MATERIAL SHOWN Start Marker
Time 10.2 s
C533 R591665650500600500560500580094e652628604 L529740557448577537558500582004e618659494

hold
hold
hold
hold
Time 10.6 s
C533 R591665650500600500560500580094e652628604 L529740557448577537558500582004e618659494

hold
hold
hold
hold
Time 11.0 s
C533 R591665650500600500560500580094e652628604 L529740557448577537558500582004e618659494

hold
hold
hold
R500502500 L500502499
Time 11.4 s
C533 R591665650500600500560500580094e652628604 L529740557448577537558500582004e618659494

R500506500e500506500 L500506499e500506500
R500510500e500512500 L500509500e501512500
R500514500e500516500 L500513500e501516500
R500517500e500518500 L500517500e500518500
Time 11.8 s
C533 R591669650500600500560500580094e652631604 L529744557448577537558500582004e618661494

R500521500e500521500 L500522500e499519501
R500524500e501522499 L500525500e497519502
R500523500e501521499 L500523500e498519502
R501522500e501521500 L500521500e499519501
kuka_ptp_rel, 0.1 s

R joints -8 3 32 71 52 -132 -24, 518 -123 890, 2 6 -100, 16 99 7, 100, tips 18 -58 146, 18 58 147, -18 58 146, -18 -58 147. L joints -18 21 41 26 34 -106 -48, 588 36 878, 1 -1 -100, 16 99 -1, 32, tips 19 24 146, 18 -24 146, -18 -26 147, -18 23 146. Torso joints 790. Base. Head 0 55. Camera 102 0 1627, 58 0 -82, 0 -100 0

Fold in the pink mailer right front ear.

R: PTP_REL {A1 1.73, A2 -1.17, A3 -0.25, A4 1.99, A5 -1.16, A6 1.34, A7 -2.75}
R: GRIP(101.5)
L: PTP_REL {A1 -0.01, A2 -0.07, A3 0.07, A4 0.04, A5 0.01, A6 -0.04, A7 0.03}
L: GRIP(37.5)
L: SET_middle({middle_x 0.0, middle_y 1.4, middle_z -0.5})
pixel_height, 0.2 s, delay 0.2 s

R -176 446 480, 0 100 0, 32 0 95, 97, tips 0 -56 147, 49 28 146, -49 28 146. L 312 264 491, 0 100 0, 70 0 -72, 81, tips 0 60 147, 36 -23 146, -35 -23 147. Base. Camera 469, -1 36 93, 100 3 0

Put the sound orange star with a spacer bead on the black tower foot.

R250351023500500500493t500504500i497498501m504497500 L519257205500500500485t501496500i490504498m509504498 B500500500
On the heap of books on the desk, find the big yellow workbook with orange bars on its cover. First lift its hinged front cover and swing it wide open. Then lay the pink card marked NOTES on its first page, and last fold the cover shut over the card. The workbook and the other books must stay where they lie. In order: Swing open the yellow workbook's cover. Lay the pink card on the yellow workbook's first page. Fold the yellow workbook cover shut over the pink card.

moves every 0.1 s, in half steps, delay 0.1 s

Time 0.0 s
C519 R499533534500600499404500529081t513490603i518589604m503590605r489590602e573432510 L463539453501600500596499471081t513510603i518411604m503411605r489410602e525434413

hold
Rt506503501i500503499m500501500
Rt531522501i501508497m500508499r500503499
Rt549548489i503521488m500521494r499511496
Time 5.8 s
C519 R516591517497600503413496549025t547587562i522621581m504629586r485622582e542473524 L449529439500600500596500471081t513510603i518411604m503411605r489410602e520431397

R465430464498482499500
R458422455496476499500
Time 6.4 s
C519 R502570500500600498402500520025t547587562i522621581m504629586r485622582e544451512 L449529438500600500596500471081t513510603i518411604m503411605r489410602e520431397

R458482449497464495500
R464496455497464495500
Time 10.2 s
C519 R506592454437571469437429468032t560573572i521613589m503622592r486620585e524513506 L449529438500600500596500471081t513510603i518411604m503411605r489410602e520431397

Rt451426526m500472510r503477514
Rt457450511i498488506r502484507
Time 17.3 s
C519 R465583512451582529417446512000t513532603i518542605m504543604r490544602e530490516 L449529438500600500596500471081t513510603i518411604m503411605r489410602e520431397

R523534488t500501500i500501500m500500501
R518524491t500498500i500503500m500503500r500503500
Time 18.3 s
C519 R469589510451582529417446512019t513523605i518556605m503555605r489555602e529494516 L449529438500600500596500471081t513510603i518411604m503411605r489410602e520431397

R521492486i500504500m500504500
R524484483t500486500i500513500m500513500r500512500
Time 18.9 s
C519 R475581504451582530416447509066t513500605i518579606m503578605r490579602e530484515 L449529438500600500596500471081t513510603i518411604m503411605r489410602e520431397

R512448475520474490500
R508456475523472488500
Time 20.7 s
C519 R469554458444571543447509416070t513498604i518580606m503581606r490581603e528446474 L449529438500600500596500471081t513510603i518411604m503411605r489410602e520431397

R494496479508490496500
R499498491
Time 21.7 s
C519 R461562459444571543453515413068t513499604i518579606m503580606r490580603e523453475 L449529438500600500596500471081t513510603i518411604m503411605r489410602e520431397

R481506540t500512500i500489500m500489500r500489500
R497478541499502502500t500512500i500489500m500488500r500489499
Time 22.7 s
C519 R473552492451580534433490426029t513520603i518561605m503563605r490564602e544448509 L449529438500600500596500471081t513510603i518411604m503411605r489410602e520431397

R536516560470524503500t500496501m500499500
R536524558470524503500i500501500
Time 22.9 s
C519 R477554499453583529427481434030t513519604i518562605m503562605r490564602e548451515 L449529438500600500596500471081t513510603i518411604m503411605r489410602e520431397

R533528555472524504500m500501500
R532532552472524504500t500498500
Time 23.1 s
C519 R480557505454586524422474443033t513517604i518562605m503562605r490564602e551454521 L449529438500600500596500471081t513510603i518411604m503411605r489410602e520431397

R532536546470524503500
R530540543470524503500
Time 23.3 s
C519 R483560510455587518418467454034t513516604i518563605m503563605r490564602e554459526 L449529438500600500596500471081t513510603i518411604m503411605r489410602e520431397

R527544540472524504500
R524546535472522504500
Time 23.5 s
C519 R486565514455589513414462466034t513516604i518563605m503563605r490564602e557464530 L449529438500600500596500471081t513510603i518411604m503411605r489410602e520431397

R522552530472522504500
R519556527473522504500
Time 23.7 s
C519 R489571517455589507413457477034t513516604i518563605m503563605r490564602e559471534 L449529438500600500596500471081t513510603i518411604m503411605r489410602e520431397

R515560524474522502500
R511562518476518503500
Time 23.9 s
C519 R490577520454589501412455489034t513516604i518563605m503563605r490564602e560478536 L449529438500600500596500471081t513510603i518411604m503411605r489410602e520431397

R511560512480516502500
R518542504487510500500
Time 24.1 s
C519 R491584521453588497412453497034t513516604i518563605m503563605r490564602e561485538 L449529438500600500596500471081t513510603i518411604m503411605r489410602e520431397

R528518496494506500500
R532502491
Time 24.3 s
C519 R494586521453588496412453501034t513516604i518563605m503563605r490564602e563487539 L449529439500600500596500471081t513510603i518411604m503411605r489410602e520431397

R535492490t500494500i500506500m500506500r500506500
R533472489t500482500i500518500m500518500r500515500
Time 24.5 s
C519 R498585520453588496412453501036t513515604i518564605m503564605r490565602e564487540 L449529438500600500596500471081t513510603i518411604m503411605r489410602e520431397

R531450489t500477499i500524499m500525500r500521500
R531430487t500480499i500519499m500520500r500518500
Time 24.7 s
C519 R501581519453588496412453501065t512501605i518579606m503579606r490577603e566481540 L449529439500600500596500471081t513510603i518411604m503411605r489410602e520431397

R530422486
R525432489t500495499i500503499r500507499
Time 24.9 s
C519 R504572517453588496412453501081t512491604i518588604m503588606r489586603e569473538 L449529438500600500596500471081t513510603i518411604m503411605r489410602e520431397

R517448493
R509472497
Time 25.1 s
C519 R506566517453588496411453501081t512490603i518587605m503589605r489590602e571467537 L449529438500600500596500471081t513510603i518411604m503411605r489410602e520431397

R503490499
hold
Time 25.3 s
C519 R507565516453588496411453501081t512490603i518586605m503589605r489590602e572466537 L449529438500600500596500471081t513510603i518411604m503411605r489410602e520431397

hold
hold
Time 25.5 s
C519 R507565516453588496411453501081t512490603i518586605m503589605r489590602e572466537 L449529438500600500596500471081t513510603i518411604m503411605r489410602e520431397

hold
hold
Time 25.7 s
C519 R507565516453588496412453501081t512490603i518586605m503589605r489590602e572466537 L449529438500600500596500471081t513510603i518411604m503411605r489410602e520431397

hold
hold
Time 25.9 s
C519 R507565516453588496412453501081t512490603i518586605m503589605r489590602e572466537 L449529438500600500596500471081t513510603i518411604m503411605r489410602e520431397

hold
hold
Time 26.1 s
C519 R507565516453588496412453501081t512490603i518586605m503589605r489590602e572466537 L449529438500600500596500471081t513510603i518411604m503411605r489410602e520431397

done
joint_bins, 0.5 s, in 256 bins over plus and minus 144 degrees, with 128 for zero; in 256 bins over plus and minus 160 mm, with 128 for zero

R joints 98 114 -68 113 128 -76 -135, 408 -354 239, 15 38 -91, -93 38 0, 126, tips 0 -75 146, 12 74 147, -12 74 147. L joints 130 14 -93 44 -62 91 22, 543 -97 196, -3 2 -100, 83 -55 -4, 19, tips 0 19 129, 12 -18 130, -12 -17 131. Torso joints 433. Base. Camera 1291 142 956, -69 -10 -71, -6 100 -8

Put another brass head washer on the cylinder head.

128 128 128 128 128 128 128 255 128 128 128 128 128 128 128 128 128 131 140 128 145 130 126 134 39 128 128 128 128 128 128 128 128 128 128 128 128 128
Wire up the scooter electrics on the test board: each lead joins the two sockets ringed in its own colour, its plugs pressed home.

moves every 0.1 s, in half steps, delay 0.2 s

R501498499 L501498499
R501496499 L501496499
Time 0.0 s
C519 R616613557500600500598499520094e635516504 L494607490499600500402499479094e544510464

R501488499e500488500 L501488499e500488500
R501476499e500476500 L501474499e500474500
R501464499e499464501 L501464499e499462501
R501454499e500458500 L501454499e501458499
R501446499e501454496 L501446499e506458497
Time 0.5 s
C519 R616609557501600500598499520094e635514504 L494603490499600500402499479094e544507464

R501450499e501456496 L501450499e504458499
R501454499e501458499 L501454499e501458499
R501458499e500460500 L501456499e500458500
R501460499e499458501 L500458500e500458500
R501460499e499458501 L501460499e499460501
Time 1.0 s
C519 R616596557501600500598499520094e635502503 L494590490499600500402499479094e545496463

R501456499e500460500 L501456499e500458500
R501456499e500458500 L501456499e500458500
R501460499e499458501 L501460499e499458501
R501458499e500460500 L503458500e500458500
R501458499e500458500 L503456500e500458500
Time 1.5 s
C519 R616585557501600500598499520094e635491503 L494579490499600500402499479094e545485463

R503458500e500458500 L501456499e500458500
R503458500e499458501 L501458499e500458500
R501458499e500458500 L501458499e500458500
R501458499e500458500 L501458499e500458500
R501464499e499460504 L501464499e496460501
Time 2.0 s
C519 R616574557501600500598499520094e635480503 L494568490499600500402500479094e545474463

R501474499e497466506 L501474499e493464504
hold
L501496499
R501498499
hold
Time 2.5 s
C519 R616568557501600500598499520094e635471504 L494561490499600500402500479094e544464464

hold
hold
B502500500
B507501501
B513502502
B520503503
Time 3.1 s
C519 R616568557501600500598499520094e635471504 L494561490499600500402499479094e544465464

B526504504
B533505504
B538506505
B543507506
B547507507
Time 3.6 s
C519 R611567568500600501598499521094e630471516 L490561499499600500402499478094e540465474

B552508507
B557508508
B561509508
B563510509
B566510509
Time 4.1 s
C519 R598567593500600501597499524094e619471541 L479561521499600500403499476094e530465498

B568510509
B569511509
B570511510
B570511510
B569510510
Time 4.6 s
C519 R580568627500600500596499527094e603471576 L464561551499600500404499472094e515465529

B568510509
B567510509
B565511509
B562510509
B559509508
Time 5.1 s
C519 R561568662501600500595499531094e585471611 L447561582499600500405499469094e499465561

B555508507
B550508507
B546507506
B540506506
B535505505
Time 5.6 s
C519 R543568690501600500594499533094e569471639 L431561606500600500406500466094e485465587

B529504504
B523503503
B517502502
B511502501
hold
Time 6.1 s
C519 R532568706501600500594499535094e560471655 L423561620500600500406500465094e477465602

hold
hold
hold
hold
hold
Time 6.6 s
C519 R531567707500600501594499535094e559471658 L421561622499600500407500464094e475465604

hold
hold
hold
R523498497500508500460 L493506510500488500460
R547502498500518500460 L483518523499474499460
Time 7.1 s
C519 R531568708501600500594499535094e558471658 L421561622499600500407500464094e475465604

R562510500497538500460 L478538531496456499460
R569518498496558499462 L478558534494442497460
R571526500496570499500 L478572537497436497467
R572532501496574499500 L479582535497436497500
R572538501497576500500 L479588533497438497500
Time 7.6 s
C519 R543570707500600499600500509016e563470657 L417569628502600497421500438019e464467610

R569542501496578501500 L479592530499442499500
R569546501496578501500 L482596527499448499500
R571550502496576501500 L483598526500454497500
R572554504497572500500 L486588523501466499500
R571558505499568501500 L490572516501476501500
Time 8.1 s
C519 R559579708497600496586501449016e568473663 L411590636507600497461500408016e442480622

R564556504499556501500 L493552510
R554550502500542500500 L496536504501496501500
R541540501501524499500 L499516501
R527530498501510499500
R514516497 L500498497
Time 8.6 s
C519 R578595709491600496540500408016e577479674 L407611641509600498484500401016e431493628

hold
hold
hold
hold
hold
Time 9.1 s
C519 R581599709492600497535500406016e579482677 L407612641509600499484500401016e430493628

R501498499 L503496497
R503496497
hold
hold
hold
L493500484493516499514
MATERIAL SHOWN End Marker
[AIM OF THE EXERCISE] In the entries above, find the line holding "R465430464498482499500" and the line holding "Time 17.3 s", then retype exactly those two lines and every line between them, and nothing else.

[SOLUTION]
R465430464498482499500
R458422455496476499500
Time 6.4 s
C519 R502570500500600498402500520025t547587562i522621581m504629586r485622582e544451512 L449529438500600500596500471081t513510603i518411604m503411605r489410602e520431397

R458482449497464495500
R464496455497464495500
Time 10.2 s
C519 R506592454437571469437429468032t560573572i521613589m503622592r486620585e524513506 L449529438500600500596500471081t513510603i518411604m503411605r489410602e520431397

Rt451426526m500472510r503477514
Rt457450511i498488506r502484507
Time 17.3 s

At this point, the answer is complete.